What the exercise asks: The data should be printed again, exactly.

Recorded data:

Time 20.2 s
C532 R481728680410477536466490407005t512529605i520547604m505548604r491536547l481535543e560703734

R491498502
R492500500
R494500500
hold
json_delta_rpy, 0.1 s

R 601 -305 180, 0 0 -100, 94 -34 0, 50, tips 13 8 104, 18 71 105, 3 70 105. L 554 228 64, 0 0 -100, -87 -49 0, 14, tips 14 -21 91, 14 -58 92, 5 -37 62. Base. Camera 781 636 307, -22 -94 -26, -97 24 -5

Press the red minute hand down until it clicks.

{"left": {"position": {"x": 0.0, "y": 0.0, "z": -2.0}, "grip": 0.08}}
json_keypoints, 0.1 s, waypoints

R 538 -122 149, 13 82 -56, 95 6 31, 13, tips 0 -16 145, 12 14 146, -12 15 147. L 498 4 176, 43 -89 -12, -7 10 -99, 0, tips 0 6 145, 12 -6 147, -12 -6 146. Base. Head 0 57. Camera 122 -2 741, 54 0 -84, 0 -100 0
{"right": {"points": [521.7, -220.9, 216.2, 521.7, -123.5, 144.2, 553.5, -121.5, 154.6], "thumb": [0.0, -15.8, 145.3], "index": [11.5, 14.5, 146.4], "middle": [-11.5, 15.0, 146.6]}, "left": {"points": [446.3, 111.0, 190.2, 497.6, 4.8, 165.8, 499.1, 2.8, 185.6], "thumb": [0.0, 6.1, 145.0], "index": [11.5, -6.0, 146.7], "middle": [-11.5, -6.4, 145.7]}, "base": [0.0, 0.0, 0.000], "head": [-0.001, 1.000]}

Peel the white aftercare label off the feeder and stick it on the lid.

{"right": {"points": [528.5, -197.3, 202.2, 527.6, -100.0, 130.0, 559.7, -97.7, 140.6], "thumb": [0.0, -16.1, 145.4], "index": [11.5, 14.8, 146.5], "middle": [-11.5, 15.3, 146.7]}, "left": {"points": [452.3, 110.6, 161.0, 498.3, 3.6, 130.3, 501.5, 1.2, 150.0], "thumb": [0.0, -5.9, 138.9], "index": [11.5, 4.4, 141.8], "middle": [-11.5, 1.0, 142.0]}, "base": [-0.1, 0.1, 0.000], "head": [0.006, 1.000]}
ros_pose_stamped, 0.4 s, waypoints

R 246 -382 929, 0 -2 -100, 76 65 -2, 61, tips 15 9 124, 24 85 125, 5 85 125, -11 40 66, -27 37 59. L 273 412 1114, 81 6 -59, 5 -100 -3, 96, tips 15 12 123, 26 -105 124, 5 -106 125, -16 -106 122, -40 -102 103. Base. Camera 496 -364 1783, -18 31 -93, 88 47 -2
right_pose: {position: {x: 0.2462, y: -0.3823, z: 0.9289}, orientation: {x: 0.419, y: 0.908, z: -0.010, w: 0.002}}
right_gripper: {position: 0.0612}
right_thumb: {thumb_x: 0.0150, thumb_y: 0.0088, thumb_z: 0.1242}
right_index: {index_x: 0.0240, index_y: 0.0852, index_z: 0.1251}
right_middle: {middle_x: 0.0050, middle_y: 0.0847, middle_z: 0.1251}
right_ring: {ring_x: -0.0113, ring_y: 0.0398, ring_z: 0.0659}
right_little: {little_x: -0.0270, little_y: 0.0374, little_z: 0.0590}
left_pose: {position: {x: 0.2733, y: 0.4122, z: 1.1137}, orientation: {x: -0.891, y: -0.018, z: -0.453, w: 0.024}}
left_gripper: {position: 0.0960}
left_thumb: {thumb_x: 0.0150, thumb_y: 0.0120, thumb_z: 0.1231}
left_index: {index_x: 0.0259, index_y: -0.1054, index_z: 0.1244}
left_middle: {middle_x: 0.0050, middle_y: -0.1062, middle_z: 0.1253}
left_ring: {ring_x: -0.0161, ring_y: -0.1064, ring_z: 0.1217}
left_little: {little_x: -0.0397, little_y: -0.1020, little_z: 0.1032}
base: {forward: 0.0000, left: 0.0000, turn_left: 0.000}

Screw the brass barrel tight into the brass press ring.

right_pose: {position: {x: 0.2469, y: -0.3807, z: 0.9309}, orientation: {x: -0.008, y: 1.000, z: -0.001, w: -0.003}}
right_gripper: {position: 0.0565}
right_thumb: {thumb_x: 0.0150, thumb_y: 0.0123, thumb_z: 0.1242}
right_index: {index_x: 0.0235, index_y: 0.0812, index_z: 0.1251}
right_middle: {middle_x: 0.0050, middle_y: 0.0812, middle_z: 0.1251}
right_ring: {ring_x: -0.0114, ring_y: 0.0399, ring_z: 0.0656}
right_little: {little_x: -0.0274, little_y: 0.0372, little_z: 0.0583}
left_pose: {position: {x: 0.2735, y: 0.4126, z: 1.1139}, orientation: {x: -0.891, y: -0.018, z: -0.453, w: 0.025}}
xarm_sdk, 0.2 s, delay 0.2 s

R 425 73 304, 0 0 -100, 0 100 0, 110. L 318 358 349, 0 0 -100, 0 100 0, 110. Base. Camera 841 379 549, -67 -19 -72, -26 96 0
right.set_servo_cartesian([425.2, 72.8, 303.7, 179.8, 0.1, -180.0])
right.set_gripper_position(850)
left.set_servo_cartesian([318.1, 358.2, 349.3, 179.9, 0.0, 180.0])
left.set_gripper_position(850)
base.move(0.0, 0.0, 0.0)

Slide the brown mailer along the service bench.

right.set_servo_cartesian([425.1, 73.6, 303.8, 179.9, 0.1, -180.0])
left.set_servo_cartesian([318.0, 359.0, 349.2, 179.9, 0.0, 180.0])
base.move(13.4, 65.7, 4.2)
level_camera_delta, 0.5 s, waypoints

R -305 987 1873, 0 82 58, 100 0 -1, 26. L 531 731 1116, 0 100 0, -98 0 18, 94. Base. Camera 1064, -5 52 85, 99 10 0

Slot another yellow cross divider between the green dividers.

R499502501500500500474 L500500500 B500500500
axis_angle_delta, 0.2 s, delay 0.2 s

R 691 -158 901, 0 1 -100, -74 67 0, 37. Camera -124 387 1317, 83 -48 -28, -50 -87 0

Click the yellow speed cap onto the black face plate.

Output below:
Time 20.2 s
C532 R481728680410477536466490407005t512529605i520547604m505548604r491536547l481535543e560703734

R491498502
R492500500
R494500500
hold
json_delta_rpy, 0.1 s

R 601 -305 180, 0 0 -100, 94 -34 0, 50, tips 13 8 104, 18 71 105, 3 70 105. L 554 228 64, 0 0 -100, -87 -49 0, 14, tips 14 -21 91, 14 -58 92, 5 -37 62. Base. Camera 781 636 307, -22 -94 -26, -97 24 -5

Press the red minute hand down until it clicks.

{"left": {"position": {"x": 0.0, "y": 0.0, "z": -2.0}, "grip": 0.08}}
json_keypoints, 0.1 s, waypoints

R 538 -122 149, 13 82 -56, 95 6 31, 13, tips 0 -16 145, 12 14 146, -12 15 147. L 498 4 176, 43 -89 -12, -7 10 -99, 0, tips 0 6 145, 12 -6 147, -12 -6 146. Base. Head 0 57. Camera 122 -2 741, 54 0 -84, 0 -100 0
{"right": {"points": [521.7, -220.9, 216.2, 521.7, -123.5, 144.2, 553.5, -121.5, 154.6], "thumb": [0.0, -15.8, 145.3], "index": [11.5, 14.5, 146.4], "middle": [-11.5, 15.0, 146.6]}, "left": {"points": [446.3, 111.0, 190.2, 497.6, 4.8, 165.8, 499.1, 2.8, 185.6], "thumb": [0.0, 6.1, 145.0], "index": [11.5, -6.0, 146.7], "middle": [-11.5, -6.4, 145.7]}, "base": [0.0, 0.0, 0.000], "head": [-0.001, 1.000]}

Peel the white aftercare label off the feeder and stick it on the lid.

{"right": {"points": [528.5, -197.3, 202.2, 527.6, -100.0, 130.0, 559.7, -97.7, 140.6], "thumb": [0.0, -16.1, 145.4], "index": [11.5, 14.8, 146.5], "middle": [-11.5, 15.3, 146.7]}, "left": {"points": [452.3, 110.6, 161.0, 498.3, 3.6, 130.3, 501.5, 1.2, 150.0], "thumb": [0.0, -5.9, 138.9], "index": [11.5, 4.4, 141.8], "middle": [-11.5, 1.0, 142.0]}, "base": [-0.1, 0.1, 0.000], "head": [0.006, 1.000]}
ros_pose_stamped, 0.4 s, waypoints

R 246 -382 929, 0 -2 -100, 76 65 -2, 61, tips 15 9 124, 24 85 125, 5 85 125, -11 40 66, -27 37 59. L 273 412 1114, 81 6 -59, 5 -100 -3, 96, tips 15 12 123, 26 -105 124, 5 -106 125, -16 -106 122, -40 -102 103. Base. Camera 496 -364 1783, -18 31 -93, 88 47 -2
right_pose: {position: {x: 0.2462, y: -0.3823, z: 0.9289}, orientation: {x: 0.419, y: 0.908, z: -0.010, w: 0.002}}
right_gripper: {position: 0.0612}
right_thumb: {thumb_x: 0.0150, thumb_y: 0.0088, thumb_z: 0.1242}
right_index: {index_x: 0.0240, index_y: 0.0852, index_z: 0.1251}
right_middle: {middle_x: 0.0050, middle_y: 0.0847, middle_z: 0.1251}
right_ring: {ring_x: -0.0113, ring_y: 0.0398, ring_z: 0.0659}
right_little: {little_x: -0.0270, little_y: 0.0374, little_z: 0.0590}
left_pose: {position: {x: 0.2733, y: 0.4122, z: 1.1137}, orientation: {x: -0.891, y: -0.018, z: -0.453, w: 0.024}}
left_gripper: {position: 0.0960}
left_thumb: {thumb_x: 0.0150, thumb_y: 0.0120, thumb_z: 0.1231}
left_index: {index_x: 0.0259, index_y: -0.1054, index_z: 0.1244}
left_middle: {middle_x: 0.0050, middle_y: -0.1062, middle_z: 0.1253}
left_ring: {ring_x: -0.0161, ring_y: -0.1064, ring_z: 0.1217}
left_little: {little_x: -0.0397, little_y: -0.1020, little_z: 0.1032}
base: {forward: 0.0000, left: 0.0000, turn_left: 0.000}

Screw the brass barrel tight into the brass press ring.

right_pose: {position: {x: 0.2469, y: -0.3807, z: 0.9309}, orientation: {x: -0.008, y: 1.000, z: -0.001, w: -0.003}}
right_gripper: {position: 0.0565}
right_thumb: {thumb_x: 0.0150, thumb_y: 0.0123, thumb_z: 0.1242}
right_index: {index_x: 0.0235, index_y: 0.0812, index_z: 0.1251}
right_middle: {middle_x: 0.0050, middle_y: 0.0812, middle_z: 0.1251}
right_ring: {ring_x: -0.0114, ring_y: 0.0399, ring_z: 0.0656}
right_little: {little_x: -0.0274, little_y: 0.0372, little_z: 0.0583}
left_pose: {position: {x: 0.2735, y: 0.4126, z: 1.1139}, orientation: {x: -0.891, y: -0.018, z: -0.453, w: 0.025}}
xarm_sdk, 0.2 s, delay 0.2 s

R 425 73 304, 0 0 -100, 0 100 0, 110. L 318 358 349, 0 0 -100, 0 100 0, 110. Base. Camera 841 379 549, -67 -19 -72, -26 96 0
right.set_servo_cartesian([425.2, 72.8, 303.7, 179.8, 0.1, -180.0])
right.set_gripper_position(850)
left.set_servo_cartesian([318.1, 358.2, 349.3, 179.9, 0.0, 180.0])
left.set_gripper_position(850)
base.move(0.0, 0.0, 0.0)

Slide the brown mailer along the service bench.

right.set_servo_cartesian([425.1, 73.6, 303.8, 179.9, 0.1, -180.0])
left.set_servo_cartesian([318.0, 359.0, 349.2, 179.9, 0.0, 180.0])
base.move(13.4, 65.7, 4.2)
level_camera_delta, 0.5 s, waypoints

R -305 987 1873, 0 82 58, 100 0 -1, 26. L 531 731 1116, 0 100 0, -98 0 18, 94. Base. Camera 1064, -5 52 85, 99 10 0

Slot another yellow cross divider between the green dividers.

R499502501500500500474 L500500500 B500500500
axis_angle_delta, 0.2 s, delay 0.2 s

R 691 -158 901, 0 1 -100, -74 67 0, 37. Camera -124 387 1317, 83 -48 -28, -50 -87 0

Click the yellow speed cap onto the black face plate.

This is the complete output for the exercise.